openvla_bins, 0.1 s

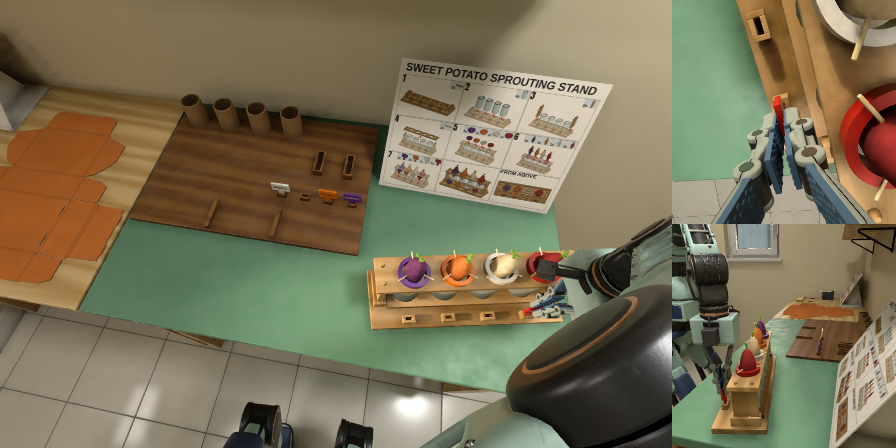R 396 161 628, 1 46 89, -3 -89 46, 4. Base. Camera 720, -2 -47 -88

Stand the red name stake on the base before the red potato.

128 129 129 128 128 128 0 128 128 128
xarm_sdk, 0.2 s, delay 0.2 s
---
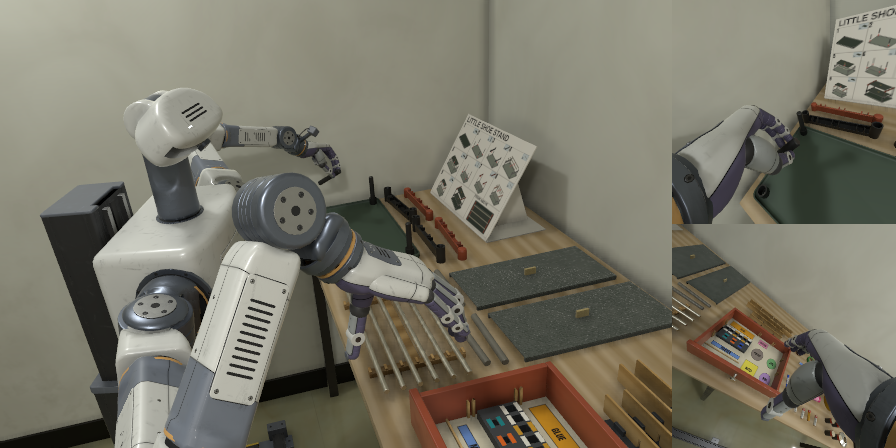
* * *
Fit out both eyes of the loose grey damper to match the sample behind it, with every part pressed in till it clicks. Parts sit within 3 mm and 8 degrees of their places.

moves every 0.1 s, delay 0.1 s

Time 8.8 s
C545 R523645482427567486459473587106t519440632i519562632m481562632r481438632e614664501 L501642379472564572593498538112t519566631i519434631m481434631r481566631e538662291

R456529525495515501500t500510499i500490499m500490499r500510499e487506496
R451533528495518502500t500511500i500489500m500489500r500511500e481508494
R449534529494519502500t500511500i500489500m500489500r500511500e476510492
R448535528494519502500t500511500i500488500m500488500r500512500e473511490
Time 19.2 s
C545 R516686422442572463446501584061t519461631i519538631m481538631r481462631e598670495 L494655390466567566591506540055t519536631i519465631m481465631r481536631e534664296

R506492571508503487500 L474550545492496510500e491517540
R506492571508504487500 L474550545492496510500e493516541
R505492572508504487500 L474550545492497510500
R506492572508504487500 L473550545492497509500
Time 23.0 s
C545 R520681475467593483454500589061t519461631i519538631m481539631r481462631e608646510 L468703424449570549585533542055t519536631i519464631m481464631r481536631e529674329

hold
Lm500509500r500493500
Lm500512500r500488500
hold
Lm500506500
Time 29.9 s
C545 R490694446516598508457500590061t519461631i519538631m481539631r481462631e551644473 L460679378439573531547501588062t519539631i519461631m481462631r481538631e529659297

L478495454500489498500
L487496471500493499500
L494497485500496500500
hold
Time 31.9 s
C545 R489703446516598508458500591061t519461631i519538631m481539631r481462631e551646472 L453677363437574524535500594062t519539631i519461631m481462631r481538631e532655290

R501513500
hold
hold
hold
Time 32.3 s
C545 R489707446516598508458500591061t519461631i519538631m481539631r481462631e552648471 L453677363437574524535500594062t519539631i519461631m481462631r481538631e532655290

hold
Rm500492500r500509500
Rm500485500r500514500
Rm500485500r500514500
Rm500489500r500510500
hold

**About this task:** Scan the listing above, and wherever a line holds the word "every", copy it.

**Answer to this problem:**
Fit out both eyes of the loose grey damper to match the sample behind it, with every part pressed in till it clicks. Parts sit within 3 mm and 8 degrees of their places.
moves every 0.1 s, delay 0.1 s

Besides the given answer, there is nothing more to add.